The most important factor for explaining this is the team’s alignment inside a company. To be able to say no and make things clear for customers, all employees need to know their company’s vision and the direction it’s heading in. How can you achieve that? What helps Customer Heroes at LiveChat is the Living LiveChat Software Constitution, which clearly explains our goals and vision. While we care for each and every customer, we’re aware that our solution is not for everyone, and it’s best to communicate that. 

Examples of how to say no to feature requests 

Here are a couple of examples of how you can react to customers’ feature requests in a positive way.

Instead of saying: Thank you for the suggestions, but we don’t plan to build this feature. 

Say: Thank you for your message. Could you tell me more about what you want to achieve with this feature? Why is this important to you, and what benefits are you expecting from having this built?

Instead of saying: I’m not sure if it’s the best idea for us. I’ll check with the team.

Say: We're not supporting this exact feature, but let me look for a workaround for you. You’ll be able to use X, add Y to it, and then you’ll get the results you’re looking for.

Instead of saying: Thank you for the suggestions, but it’s not a priority for us to build new features now. We hope you understand.

Say: I understand why this is important for you. You’re not the only one giving us these requests.
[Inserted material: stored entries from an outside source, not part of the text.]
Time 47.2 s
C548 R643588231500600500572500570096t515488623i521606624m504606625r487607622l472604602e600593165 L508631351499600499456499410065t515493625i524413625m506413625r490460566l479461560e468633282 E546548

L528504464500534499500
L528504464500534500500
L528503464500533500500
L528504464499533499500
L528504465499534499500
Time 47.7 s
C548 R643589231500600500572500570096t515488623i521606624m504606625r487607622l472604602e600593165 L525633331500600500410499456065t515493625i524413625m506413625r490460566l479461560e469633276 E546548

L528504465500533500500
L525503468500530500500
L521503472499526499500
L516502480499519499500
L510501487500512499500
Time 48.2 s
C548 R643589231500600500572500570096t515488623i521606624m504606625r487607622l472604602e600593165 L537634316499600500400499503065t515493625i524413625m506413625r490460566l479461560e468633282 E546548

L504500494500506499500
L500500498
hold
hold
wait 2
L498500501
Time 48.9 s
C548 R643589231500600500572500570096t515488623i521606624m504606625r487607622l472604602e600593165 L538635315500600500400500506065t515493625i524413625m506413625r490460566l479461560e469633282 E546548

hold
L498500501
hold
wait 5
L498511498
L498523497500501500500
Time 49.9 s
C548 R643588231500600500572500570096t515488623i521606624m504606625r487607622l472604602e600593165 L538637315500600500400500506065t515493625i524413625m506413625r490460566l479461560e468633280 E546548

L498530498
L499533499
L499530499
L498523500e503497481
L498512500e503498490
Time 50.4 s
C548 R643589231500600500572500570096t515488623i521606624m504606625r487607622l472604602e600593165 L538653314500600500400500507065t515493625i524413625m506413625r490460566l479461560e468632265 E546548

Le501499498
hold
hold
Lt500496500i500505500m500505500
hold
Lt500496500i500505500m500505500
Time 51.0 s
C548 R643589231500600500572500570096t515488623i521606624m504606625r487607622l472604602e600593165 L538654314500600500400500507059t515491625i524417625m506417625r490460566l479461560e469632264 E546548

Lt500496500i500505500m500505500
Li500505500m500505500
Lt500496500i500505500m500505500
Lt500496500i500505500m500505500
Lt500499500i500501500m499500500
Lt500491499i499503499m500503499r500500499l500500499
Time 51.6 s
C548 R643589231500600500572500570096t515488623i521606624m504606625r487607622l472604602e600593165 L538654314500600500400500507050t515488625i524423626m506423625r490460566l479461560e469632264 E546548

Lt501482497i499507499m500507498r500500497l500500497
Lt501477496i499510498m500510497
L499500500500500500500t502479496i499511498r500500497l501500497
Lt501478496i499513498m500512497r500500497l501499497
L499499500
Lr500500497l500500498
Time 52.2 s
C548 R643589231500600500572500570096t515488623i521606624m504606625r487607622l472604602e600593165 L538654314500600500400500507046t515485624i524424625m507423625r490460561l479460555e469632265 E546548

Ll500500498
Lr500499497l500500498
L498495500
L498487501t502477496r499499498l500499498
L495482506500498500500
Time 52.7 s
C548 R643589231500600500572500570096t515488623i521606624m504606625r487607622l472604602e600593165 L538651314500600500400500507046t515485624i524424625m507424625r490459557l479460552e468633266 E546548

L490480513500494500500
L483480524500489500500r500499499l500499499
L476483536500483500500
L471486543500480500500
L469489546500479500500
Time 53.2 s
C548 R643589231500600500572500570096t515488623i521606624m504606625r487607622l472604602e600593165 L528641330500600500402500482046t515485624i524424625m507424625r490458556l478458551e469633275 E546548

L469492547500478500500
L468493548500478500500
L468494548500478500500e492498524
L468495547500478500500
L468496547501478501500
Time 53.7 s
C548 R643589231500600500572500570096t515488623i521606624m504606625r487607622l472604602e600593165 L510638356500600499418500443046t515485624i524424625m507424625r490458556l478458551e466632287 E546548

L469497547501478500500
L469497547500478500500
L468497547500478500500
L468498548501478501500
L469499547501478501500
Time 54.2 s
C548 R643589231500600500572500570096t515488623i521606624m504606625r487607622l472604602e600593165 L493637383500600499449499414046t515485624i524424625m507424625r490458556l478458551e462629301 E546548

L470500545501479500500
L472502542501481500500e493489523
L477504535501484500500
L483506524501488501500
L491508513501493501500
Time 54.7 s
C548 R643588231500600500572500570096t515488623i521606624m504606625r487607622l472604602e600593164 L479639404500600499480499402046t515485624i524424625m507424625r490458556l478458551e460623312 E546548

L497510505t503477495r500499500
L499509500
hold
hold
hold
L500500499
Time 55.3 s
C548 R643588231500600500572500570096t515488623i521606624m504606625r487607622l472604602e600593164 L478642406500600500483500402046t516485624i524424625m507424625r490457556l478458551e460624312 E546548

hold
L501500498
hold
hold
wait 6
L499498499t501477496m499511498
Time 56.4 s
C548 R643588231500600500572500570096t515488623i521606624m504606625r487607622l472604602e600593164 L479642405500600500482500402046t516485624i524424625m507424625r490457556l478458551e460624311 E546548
However, we’ve been facing some other priorities recently that don’t allow us to build more features right now. We’re focusing on completing our team and keeping everything working. Please let us know if you need anything else. 

Saying no is never easy, but sometimes it’s worth it

Not following through with what they’re asking seems like the opposite of what you should be doing. But, you need to trust yourself and focus on implementing core features that will make the product what you envisioned it to be. Equip employees with the resources they’ll need when communicating with customers. Make it possible to say no when they’re absolutely sure your product won’t meet customers’ needs. 

Saying no is never easy, but sometimes it’s worth it. Besides smooth service, there’s something else that customers value a great deal. That’s their time, and your honesty will save tons of that.